The Water Cycle: Heating The Ocean
The Earth acts as a giant engine that uses solar power to move air in the atmosphere and water in the oceans. This engine drives the water cycle, the movement of water from the oceans to the atmosphere by evaporation, from the atmosphere to the land by precipitation, and from the land back to the oceans by rivers and streams. The water cycle, the subject of a multi-part series of stories beginning today, provides nearly all the fresh water consumed by plants and animals. The cycle begins when the top one meter of the ocean absorbs sunlight. Heat from the sunlight is then dispersed within the top 100 meters of the ocean by waves. These 100 meters of ocean can absorb a lot of heat without much change in temperature. In fact, the ocean cools off very little at night. The land, however, is heated to less than one meter deep.
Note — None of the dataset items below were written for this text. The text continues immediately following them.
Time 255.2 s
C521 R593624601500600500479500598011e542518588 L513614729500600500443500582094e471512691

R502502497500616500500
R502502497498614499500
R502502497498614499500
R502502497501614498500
Land temperature changes rapidly, even from night to day. The animations below show multiple views of the solar heating of the oceans, a dynamic picture of this vital first stage of water's cyclical journey from sea to air to land, and back again.
Explore the solar heating of the ocean in part one of a series on the water cycle.
As the Earth rotates into sunlight, the land and sea heat up, a process seen here in satellite and ground-based measurements.
This video is also available on our YouTube channel.
The same data from the first animation is shown here in a different view, on a flat map of the world.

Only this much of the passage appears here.